Na primeira edição do concurso, cerca de 5 mil pessoas participaram, enquanto a ação deste ano alcançou o dobro. Em 2018, o tema foi mais geral, sobre violência sexual, e, em 2019, o foco foi na exploração sexual, quando o abusador obtém lucros, como nos casos de prostituição infantil. A partir das atividades, a coordenação já notou resultados nas políticas de prevenção aplicadas, como o aumento no número de casos de investigação relacionados à violência sexual de crianças e adolescentes; atuação mais próxima da polícia, já que muitas prisões foram efetuadas; mais atendimento no sistema de saúde; além da criação de creches e ampliação do quadro profissional na área da educação.
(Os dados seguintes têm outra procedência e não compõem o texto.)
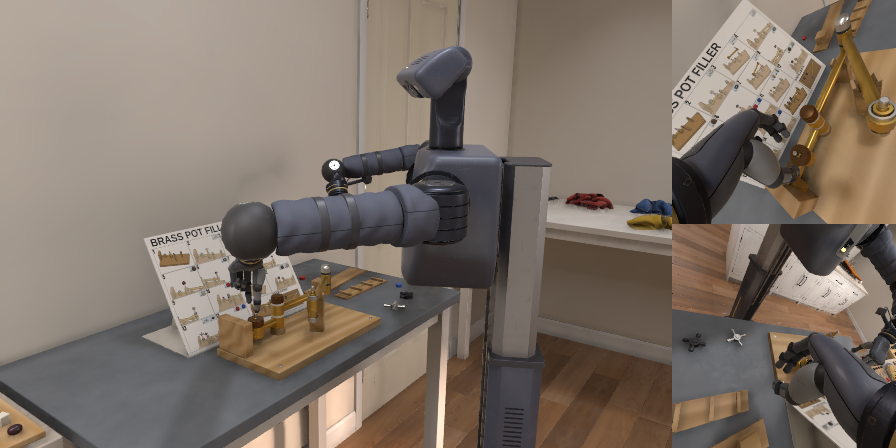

A maior importância, segundo Mello, é disseminar a discussão sobre esse assunto entre os jovens. “Acredito que seja essencial fortalecer a cidadania dos menores por meio do debate. Eles passam a entender melhor seus direitos, até porque as crianças mais afastadas não têm conhecimento, os pais não conversam com filhos sobre sexualidade. Atuamos muito na abordagem do desenvolvimento sexual como direito fundamental garantido”, destacou a coordenadora.

Além disso, promotora também acredita que, com as discussões, cresce a capacidade de resistência das crianças, que aprendem a lidar melhor com a situação. Uma das dificuldades dos familiares das vítimas é em relação ao processo de acompanhamento psicológico de quem sofreu violência, de acordo com a assistente social e coordenadora do Centro de Referência Especializado em Assistência Social (Creas), Andréa Marçal.

Ela explicou que existe uma série de cuidados necessários com as vítimas de violência sexual. “Não pedimos que elas relatem o que aconteceu, porque, provavelmente, já fizeram isso no momento da denúncia e não querem repetir. Também orientamos a família, que é muito importante no processo. Eles chegam fragilizados e, muitas vezes, não sabem como lidar. Então, fazemos uma série de orientações, como não falar muito sobre o assunto, não perguntar várias vezes, não pedir detalhes e, principalmente, não forçar”, explicou a assistente social.

Com o tema “A dignidade sexual de crianças e adolescentes não tem preço. Diga não à exploração sexual infantojuvenil”, o concurso teve a adesão de estudantes do ensino fundamental e médio de escolas públicas de todos os municípios do Marajó, entre 6 e 17 anos. Participaram da competição meninos e meninas. Tanto no ano passado como neste ano, elas foram as ganhadoras. Isso reforça, de acordo com a promotora, que a violência sexual é marcada pelo gênero. As vencedoras participaram, na quarta-feira (23), da abertura da V Semana da Criança e do Adolescente do MPPA, em Belém.

A seleção dos trabalhos foi por meio das escolas dos próprios municípios. “Cada instituição escolheu seus melhores trabalhos, e remeteram à Promotoria. Foram eleitos em Belém, pela qualidade do desenho e da redação, e os que expressam melhor o tema proposto”, contou a promotora.